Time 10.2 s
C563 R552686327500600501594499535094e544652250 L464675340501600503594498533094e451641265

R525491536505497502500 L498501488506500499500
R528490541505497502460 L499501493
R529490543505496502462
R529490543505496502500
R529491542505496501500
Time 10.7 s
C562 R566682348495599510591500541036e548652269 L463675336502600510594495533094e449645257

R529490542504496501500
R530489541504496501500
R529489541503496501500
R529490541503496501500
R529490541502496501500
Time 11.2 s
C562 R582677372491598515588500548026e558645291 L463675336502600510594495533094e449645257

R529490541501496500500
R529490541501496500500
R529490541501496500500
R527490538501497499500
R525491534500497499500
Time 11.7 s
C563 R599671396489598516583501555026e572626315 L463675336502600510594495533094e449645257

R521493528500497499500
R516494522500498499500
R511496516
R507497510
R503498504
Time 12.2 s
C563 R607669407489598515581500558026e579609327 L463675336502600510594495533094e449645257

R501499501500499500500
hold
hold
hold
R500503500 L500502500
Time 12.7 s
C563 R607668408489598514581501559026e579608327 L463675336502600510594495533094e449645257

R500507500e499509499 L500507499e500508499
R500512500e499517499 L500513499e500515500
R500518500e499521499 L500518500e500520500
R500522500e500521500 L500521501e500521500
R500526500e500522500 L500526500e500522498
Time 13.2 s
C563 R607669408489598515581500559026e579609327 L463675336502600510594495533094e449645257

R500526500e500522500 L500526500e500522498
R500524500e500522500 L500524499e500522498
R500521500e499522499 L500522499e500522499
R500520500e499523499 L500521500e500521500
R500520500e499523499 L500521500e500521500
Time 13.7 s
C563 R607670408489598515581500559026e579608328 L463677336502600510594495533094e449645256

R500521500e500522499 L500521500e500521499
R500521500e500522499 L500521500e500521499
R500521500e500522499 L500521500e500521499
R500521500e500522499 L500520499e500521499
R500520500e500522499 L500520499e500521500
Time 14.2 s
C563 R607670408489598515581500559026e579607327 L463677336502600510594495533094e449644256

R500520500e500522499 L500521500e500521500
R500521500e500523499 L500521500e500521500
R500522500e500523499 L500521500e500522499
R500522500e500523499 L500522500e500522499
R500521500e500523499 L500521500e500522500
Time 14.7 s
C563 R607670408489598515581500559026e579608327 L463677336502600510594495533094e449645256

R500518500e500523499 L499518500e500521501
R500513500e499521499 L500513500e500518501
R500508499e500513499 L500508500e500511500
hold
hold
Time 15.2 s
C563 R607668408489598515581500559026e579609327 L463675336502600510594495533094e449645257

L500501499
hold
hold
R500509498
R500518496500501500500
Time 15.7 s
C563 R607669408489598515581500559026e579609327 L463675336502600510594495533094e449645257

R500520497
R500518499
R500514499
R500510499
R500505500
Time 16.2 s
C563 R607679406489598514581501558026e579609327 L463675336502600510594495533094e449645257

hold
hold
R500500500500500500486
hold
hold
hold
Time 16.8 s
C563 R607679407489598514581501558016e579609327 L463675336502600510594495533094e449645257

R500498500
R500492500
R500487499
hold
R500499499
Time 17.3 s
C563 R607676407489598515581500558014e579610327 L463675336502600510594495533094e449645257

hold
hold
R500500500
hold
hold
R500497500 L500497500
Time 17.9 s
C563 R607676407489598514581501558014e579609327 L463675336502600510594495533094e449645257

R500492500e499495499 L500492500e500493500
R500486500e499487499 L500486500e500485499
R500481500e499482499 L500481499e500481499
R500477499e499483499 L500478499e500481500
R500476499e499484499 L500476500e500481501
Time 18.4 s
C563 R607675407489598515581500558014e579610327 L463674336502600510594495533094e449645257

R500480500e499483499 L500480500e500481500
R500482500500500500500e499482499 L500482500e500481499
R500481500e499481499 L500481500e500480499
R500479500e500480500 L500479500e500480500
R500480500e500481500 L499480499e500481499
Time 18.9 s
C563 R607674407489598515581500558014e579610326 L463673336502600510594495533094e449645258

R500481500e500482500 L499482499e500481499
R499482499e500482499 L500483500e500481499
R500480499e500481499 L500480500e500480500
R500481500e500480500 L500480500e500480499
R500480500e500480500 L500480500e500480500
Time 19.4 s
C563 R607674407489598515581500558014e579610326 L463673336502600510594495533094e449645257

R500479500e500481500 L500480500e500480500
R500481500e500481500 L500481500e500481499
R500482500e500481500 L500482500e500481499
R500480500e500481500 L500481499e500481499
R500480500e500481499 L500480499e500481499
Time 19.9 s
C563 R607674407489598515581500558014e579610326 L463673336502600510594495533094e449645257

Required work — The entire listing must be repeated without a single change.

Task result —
Time 10.2 s
C563 R552686327500600501594499535094e544652250 L464675340501600503594498533094e451641265

R525491536505497502500 L498501488506500499500
R528490541505497502460 L499501493
R529490543505496502462
R529490543505496502500
R529491542505496501500
Time 10.7 s
C562 R566682348495599510591500541036e548652269 L463675336502600510594495533094e449645257

R529490542504496501500
R530489541504496501500
R529489541503496501500
R529490541503496501500
R529490541502496501500
Time 11.2 s
C562 R582677372491598515588500548026e558645291 L463675336502600510594495533094e449645257

R529490541501496500500
R529490541501496500500
R529490541501496500500
R527490538501497499500
R525491534500497499500
Time 11.7 s
C563 R599671396489598516583501555026e572626315 L463675336502600510594495533094e449645257

R521493528500497499500
R516494522500498499500
R511496516
R507497510
R503498504
Time 12.2 s
C563 R607669407489598515581500558026e579609327 L463675336502600510594495533094e449645257

R501499501500499500500
hold
hold
hold
R500503500 L500502500
Time 12.7 s
C563 R607668408489598514581501559026e579608327 L463675336502600510594495533094e449645257

R500507500e499509499 L500507499e500508499
R500512500e499517499 L500513499e500515500
R500518500e499521499 L500518500e500520500
R500522500e500521500 L500521501e500521500
R500526500e500522500 L500526500e500522498
Time 13.2 s
C563 R607669408489598515581500559026e579609327 L463675336502600510594495533094e449645257

R500526500e500522500 L500526500e500522498
R500524500e500522500 L500524499e500522498
R500521500e499522499 L500522499e500522499
R500520500e499523499 L500521500e500521500
R500520500e499523499 L500521500e500521500
Time 13.7 s
C563 R607670408489598515581500559026e579608328 L463677336502600510594495533094e449645256

R500521500e500522499 L500521500e500521499
R500521500e500522499 L500521500e500521499
R500521500e500522499 L500521500e500521499
R500521500e500522499 L500520499e500521499
R500520500e500522499 L500520499e500521500
Time 14.2 s
C563 R607670408489598515581500559026e579607327 L463677336502600510594495533094e449644256

R500520500e500522499 L500521500e500521500
R500521500e500523499 L500521500e500521500
R500522500e500523499 L500521500e500522499
R500522500e500523499 L500522500e500522499
R500521500e500523499 L500521500e500522500
Time 14.7 s
C563 R607670408489598515581500559026e579608327 L463677336502600510594495533094e449645256

R500518500e500523499 L499518500e500521501
R500513500e499521499 L500513500e500518501
R500508499e500513499 L500508500e500511500
hold
hold
Time 15.2 s
C563 R607668408489598515581500559026e579609327 L463675336502600510594495533094e449645257

L500501499
hold
hold
R500509498
R500518496500501500500
Time 15.7 s
C563 R607669408489598515581500559026e579609327 L463675336502600510594495533094e449645257

R500520497
R500518499
R500514499
R500510499
R500505500
Time 16.2 s
C563 R607679406489598514581501558026e579609327 L463675336502600510594495533094e449645257

hold
hold
R500500500500500500486
hold
hold
hold
Time 16.8 s
C563 R607679407489598514581501558016e579609327 L463675336502600510594495533094e449645257

R500498500
R500492500
R500487499
hold
R500499499
Time 17.3 s
C563 R607676407489598515581500558014e579610327 L463675336502600510594495533094e449645257

hold
hold
R500500500
hold
hold
R500497500 L500497500
Time 17.9 s
C563 R607676407489598514581501558014e579609327 L463675336502600510594495533094e449645257

R500492500e499495499 L500492500e500493500
R500486500e499487499 L500486500e500485499
R500481500e499482499 L500481499e500481499
R500477499e499483499 L500478499e500481500
R500476499e499484499 L500476500e500481501
Time 18.4 s
C563 R607675407489598515581500558014e579610327 L463674336502600510594495533094e449645257

R500480500e499483499 L500480500e500481500
R500482500500500500500e499482499 L500482500e500481499
R500481500e499481499 L500481500e500480499
R500479500e500480500 L500479500e500480500
R500480500e500481500 L499480499e500481499
Time 18.9 s
C563 R607674407489598515581500558014e579610326 L463673336502600510594495533094e449645258

R500481500e500482500 L499482499e500481499
R499482499e500482499 L500483500e500481499
R500480499e500481499 L500480500e500480500
R500481500e500480500 L500480500e500480499
R500480500e500480500 L500480500e500480500
Time 19.4 s
C563 R607674407489598515581500558014e579610326 L463673336502600510594495533094e449645257

R500479500e500481500 L500480500e500480500
R500481500e500481500 L500481500e500481499
R500482500e500481500 L500482500e500481499
R500480500e500481500 L500481499e500481499
R500480500e500481499 L500480499e500481499
Time 19.9 s
C563 R607674407489598515581500558014e579610326 L463673336502600510594495533094e449645257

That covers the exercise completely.